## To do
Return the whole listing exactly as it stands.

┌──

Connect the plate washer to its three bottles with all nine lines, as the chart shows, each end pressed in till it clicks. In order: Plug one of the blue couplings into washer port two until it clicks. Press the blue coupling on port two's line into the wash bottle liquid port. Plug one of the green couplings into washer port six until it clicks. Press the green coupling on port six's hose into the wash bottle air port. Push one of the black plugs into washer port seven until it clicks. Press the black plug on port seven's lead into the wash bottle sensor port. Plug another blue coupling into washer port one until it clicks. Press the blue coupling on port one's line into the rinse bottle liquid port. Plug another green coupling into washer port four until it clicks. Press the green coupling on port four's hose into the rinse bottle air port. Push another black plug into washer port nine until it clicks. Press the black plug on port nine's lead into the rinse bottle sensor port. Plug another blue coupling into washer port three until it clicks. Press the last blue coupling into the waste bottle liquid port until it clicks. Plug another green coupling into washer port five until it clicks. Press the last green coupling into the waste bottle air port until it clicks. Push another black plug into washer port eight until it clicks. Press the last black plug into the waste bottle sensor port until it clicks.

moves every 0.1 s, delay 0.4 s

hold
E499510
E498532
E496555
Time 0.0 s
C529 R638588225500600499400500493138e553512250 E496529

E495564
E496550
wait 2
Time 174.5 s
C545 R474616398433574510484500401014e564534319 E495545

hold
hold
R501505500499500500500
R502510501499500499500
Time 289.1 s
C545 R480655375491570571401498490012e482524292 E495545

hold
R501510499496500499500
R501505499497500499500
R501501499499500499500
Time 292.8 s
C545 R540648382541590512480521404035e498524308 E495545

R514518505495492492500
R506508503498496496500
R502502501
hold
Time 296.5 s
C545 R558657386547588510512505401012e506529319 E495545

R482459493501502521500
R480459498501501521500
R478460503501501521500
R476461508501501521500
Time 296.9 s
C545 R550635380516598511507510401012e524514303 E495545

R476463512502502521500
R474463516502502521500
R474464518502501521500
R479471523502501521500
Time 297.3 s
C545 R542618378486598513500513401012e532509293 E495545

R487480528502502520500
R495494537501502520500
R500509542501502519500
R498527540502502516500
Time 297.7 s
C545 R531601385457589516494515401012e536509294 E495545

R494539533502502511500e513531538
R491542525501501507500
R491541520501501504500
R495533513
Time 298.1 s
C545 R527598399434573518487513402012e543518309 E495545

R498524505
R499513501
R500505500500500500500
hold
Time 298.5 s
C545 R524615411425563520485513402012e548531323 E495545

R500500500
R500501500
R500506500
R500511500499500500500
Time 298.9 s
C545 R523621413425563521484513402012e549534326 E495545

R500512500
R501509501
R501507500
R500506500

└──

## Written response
Connect the plate washer to its three bottles with all nine lines, as the chart shows, each end pressed in till it clicks. In order: Plug one of the blue couplings into washer port two until it clicks. Press the blue coupling on port two's line into the wash bottle liquid port. Plug one of the green couplings into washer port six until it clicks. Press the green coupling on port six's hose into the wash bottle air port. Push one of the black plugs into washer port seven until it clicks. Press the black plug on port seven's lead into the wash bottle sensor port. Plug another blue coupling into washer port one until it clicks. Press the blue coupling on port one's line into the rinse bottle liquid port. Plug another green coupling into washer port four until it clicks. Press the green coupling on port four's hose into the rinse bottle air port. Push another black plug into washer port nine until it clicks. Press the black plug on port nine's lead into the rinse bottle sensor port. Plug another blue coupling into washer port three until it clicks. Press the last blue coupling into the waste bottle liquid port until it clicks. Plug another green coupling into washer port five until it clicks. Press the last green coupling into the waste bottle air port until it clicks. Push another black plug into washer port eight until it clicks. Press the last black plug into the waste bottle sensor port until it clicks.

moves every 0.1 s, delay 0.4 s

hold
E499510
E498532
E496555
Time 0.0 s
C529 R638588225500600499400500493138e553512250 E496529

E495564
E496550
wait 2
Time 174.5 s
C545 R474616398433574510484500401014e564534319 E495545

hold
hold
R501505500499500500500
R502510501499500499500
Time 289.1 s
C545 R480655375491570571401498490012e482524292 E495545

hold
R501510499496500499500
R501505499497500499500
R501501499499500499500
Time 292.8 s
C545 R540648382541590512480521404035e498524308 E495545

R514518505495492492500
R506508503498496496500
R502502501
hold
Time 296.5 s
C545 R558657386547588510512505401012e506529319 E495545

R482459493501502521500
R480459498501501521500
R478460503501501521500
R476461508501501521500
Time 296.9 s
C545 R550635380516598511507510401012e524514303 E495545

R476463512502502521500
R474463516502502521500
R474464518502501521500
R479471523502501521500
Time 297.3 s
C545 R542618378486598513500513401012e532509293 E495545

R487480528502502520500
R495494537501502520500
R500509542501502519500
R498527540502502516500
Time 297.7 s
C545 R531601385457589516494515401012e536509294 E495545

R494539533502502511500e513531538
R491542525501501507500
R491541520501501504500
R495533513
Time 298.1 s
C545 R527598399434573518487513402012e543518309 E495545

R498524505
R499513501
R500505500500500500500
hold
Time 298.5 s
C545 R524615411425563520485513402012e548531323 E495545

R500500500
R500501500
R500506500
R500511500499500500500
Time 298.9 s
C545 R523621413425563521484513402012e549534326 E495545

R500512500
R501509501
R501507500
R500506500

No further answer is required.